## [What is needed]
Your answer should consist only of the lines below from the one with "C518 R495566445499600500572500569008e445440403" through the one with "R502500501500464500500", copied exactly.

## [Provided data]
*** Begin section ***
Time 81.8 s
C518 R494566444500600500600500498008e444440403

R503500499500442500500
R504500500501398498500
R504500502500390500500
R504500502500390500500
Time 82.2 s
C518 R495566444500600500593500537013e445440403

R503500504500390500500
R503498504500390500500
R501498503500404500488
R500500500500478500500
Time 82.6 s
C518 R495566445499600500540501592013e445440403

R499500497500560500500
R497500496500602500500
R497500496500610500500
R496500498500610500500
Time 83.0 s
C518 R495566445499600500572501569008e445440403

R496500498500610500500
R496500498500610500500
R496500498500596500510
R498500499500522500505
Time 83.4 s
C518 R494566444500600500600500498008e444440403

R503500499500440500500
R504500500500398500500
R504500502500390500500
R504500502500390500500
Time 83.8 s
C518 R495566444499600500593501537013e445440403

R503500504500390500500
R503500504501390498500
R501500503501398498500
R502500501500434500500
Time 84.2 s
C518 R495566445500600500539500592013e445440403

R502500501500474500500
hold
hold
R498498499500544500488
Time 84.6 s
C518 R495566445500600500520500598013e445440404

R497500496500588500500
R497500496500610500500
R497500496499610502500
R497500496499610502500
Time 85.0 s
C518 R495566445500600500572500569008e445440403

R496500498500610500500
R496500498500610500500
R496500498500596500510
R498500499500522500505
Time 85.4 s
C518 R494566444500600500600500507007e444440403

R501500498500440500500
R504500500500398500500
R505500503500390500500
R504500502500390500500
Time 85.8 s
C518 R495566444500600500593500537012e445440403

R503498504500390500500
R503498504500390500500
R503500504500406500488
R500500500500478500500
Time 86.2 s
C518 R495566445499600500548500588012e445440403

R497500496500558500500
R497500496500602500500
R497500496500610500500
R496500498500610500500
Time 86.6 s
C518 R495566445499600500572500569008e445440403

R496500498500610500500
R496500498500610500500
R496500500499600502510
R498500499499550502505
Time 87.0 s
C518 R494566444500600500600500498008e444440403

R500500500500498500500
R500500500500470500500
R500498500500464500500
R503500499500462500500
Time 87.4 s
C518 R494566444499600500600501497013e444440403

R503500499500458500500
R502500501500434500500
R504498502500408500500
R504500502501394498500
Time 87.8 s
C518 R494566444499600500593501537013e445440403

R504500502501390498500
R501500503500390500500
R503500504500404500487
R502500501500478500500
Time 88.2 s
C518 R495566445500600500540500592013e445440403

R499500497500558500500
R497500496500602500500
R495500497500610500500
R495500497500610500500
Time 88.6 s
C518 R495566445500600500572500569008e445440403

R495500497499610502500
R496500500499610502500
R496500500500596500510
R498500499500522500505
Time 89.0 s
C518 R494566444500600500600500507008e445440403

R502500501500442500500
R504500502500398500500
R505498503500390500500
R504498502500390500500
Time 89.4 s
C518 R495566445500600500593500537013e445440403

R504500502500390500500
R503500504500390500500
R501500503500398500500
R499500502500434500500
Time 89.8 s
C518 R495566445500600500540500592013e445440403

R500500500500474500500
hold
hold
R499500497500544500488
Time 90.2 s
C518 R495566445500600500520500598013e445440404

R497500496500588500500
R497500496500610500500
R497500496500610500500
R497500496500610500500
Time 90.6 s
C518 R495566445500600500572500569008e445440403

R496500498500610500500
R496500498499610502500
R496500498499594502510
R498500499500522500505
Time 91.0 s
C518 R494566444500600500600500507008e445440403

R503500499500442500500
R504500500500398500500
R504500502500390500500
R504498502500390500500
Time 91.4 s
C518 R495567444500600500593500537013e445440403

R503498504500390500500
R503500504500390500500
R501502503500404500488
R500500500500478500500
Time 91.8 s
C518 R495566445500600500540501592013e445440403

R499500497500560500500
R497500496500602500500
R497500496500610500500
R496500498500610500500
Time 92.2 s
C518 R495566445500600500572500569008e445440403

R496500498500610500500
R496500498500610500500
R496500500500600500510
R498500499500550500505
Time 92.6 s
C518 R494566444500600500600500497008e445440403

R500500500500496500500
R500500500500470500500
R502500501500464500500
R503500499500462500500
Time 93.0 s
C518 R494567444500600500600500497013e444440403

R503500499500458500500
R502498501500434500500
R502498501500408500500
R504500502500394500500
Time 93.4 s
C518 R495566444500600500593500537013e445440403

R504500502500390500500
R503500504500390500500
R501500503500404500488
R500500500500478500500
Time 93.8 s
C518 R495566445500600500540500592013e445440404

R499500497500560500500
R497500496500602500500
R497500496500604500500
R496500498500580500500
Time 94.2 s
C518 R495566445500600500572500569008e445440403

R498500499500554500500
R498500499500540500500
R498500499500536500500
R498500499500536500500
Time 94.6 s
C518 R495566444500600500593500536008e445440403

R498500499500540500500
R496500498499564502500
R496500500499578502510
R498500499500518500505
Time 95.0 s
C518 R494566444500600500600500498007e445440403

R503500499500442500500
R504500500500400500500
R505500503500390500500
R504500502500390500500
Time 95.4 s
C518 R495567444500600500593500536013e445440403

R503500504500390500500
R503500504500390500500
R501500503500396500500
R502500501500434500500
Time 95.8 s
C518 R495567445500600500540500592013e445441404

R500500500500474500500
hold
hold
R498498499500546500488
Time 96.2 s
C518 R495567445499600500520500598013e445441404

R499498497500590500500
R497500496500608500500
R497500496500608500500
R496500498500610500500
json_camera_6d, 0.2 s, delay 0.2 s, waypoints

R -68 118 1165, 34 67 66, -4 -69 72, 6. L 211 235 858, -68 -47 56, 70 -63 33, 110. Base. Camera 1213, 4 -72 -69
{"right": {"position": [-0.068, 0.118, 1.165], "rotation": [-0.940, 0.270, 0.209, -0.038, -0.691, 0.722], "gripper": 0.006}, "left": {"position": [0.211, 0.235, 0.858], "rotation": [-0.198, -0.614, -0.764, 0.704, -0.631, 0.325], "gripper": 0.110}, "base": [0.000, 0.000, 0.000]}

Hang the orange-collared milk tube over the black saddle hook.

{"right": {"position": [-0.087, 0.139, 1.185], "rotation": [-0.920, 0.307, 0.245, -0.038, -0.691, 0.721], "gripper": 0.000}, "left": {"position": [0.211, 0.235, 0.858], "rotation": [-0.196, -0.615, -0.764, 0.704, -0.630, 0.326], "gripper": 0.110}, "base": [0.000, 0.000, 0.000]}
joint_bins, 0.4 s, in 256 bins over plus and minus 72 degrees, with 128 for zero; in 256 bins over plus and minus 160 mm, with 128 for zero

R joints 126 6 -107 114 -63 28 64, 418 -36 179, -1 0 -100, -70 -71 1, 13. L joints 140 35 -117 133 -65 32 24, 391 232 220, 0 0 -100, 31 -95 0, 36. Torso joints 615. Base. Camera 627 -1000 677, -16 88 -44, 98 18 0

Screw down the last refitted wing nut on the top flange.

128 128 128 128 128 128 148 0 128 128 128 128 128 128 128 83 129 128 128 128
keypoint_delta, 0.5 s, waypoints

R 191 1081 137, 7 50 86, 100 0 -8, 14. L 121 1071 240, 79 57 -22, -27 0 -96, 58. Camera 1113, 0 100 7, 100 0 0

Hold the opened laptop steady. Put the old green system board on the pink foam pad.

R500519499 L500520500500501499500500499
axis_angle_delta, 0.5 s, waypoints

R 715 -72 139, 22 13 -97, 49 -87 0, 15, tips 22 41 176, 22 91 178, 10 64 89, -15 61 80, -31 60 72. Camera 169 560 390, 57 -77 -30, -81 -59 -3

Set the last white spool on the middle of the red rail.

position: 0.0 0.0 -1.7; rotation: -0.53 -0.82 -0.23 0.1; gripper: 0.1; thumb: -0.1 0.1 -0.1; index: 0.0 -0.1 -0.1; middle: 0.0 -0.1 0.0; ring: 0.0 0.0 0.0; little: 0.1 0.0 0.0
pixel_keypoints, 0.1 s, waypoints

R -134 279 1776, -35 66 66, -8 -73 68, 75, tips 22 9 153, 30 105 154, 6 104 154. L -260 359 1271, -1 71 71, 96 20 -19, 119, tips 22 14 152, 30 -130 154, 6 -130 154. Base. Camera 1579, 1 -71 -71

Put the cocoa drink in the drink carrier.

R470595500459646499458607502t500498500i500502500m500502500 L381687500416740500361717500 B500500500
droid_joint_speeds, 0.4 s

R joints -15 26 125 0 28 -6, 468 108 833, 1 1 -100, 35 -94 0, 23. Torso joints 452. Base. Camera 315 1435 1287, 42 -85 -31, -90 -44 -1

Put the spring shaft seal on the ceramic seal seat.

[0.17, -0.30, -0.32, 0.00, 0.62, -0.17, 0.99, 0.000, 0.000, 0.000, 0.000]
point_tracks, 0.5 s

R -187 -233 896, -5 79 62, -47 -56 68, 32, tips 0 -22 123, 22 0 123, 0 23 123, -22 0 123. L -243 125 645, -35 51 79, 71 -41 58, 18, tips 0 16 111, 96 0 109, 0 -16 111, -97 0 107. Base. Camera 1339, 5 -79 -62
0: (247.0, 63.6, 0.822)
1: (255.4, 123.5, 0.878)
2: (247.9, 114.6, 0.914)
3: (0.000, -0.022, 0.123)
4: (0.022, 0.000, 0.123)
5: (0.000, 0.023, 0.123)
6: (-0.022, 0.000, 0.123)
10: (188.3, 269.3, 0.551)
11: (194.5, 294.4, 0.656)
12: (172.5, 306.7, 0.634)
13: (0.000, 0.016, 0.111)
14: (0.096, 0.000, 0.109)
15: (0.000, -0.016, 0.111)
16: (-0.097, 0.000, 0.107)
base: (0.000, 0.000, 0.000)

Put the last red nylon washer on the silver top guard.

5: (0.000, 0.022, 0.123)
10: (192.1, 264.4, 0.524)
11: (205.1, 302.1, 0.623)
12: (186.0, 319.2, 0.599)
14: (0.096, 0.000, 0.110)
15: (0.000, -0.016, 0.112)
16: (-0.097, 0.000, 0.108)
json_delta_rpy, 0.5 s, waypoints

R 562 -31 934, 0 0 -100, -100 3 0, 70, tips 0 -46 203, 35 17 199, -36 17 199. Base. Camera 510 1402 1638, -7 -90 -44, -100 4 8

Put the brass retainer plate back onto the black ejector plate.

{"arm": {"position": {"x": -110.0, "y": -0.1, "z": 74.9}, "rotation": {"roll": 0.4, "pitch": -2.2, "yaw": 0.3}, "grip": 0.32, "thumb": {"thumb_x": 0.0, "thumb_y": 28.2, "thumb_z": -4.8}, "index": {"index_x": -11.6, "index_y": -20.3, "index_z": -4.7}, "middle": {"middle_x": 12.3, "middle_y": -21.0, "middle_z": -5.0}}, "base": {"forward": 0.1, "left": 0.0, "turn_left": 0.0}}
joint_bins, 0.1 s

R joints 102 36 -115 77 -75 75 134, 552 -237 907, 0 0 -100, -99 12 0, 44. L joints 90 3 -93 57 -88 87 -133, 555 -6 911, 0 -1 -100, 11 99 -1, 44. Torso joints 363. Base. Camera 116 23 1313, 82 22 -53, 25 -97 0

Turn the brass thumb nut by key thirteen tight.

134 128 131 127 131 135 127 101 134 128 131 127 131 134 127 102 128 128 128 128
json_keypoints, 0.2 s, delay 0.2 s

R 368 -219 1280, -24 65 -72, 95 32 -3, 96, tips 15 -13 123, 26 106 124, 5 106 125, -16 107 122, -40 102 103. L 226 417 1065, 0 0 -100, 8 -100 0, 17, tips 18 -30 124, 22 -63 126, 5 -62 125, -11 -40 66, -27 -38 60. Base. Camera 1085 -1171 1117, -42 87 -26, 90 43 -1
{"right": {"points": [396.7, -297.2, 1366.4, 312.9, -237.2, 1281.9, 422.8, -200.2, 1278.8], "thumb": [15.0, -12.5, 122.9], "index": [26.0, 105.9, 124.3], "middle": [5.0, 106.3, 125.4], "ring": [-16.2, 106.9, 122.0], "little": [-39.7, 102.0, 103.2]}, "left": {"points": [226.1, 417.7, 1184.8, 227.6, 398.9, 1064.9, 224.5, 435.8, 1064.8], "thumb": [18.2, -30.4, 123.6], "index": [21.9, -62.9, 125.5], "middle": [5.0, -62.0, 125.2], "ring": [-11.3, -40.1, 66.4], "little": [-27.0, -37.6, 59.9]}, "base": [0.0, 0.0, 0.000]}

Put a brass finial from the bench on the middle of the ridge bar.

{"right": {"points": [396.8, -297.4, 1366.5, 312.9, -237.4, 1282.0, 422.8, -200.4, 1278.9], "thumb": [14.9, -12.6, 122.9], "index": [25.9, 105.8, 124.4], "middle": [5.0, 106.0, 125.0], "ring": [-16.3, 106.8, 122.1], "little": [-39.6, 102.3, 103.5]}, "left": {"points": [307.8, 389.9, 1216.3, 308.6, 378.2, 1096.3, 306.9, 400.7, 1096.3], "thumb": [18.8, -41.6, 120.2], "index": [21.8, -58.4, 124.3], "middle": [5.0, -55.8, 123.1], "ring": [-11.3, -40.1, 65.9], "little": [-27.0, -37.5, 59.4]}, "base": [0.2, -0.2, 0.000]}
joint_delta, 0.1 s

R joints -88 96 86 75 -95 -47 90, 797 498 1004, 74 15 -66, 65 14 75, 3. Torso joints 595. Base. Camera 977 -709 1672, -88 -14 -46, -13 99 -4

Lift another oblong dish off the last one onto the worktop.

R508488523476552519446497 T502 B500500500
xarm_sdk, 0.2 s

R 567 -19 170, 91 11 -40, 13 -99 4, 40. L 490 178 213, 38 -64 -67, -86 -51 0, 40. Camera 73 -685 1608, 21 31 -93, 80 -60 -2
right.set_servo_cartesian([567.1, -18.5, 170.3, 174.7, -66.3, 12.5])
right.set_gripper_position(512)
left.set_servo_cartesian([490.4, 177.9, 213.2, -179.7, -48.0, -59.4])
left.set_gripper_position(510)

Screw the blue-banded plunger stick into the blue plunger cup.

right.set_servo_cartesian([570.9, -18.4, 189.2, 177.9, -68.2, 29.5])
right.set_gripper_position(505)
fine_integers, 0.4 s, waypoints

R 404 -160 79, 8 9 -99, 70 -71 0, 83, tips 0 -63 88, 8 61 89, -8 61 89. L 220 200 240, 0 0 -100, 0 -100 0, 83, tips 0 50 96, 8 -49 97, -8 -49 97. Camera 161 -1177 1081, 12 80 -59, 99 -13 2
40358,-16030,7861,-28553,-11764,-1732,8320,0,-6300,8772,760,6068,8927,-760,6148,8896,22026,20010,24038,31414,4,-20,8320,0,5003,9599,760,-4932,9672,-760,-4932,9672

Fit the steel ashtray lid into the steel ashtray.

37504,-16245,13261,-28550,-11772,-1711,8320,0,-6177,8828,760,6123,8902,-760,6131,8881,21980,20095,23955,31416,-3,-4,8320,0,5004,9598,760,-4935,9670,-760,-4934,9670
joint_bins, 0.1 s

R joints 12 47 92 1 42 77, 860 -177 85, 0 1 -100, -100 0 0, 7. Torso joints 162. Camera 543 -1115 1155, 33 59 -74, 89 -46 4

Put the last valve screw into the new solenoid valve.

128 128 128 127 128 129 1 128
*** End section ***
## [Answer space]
C518 R495566445499600500572500569008e445440403

R496500498500610500500
R496500498500610500500
R496500500499600502510
R498500499499550502505
Time 87.0 s
C518 R494566444500600500600500498008e444440403

R500500500500498500500
R500500500500470500500
R500498500500464500500
R503500499500462500500
Time 87.4 s
C518 R494566444499600500600501497013e444440403

R503500499500458500500
R502500501500434500500
R504498502500408500500
R504500502501394498500
Time 87.8 s
C518 R494566444499600500593501537013e445440403

R504500502501390498500
R501500503500390500500
R503500504500404500487
R502500501500478500500
Time 88.2 s
C518 R495566445500600500540500592013e445440403

R499500497500558500500
R497500496500602500500
R495500497500610500500
R495500497500610500500
Time 88.6 s
C518 R495566445500600500572500569008e445440403

R495500497499610502500
R496500500499610502500
R496500500500596500510
R498500499500522500505
Time 89.0 s
C518 R494566444500600500600500507008e445440403

R502500501500442500500
R504500502500398500500
R505498503500390500500
R504498502500390500500
Time 89.4 s
C518 R495566445500600500593500537013e445440403

R504500502500390500500
R503500504500390500500
R501500503500398500500
R499500502500434500500
Time 89.8 s
C518 R495566445500600500540500592013e445440403

R500500500500474500500
hold
hold
R499500497500544500488
Time 90.2 s
C518 R495566445500600500520500598013e445440404

R497500496500588500500
R497500496500610500500
R497500496500610500500
R497500496500610500500
Time 90.6 s
C518 R495566445500600500572500569008e445440403

R496500498500610500500
R496500498499610502500
R496500498499594502510
R498500499500522500505
Time 91.0 s
C518 R494566444500600500600500507008e445440403

R503500499500442500500
R504500500500398500500
R504500502500390500500
R504498502500390500500
Time 91.4 s
C518 R495567444500600500593500537013e445440403

R503498504500390500500
R503500504500390500500
R501502503500404500488
R500500500500478500500
Time 91.8 s
C518 R495566445500600500540501592013e445440403

R499500497500560500500
R497500496500602500500
R497500496500610500500
R496500498500610500500
Time 92.2 s
C518 R495566445500600500572500569008e445440403

R496500498500610500500
R496500498500610500500
R496500500500600500510
R498500499500550500505
Time 92.6 s
C518 R494566444500600500600500497008e445440403

R500500500500496500500
R500500500500470500500
R502500501500464500500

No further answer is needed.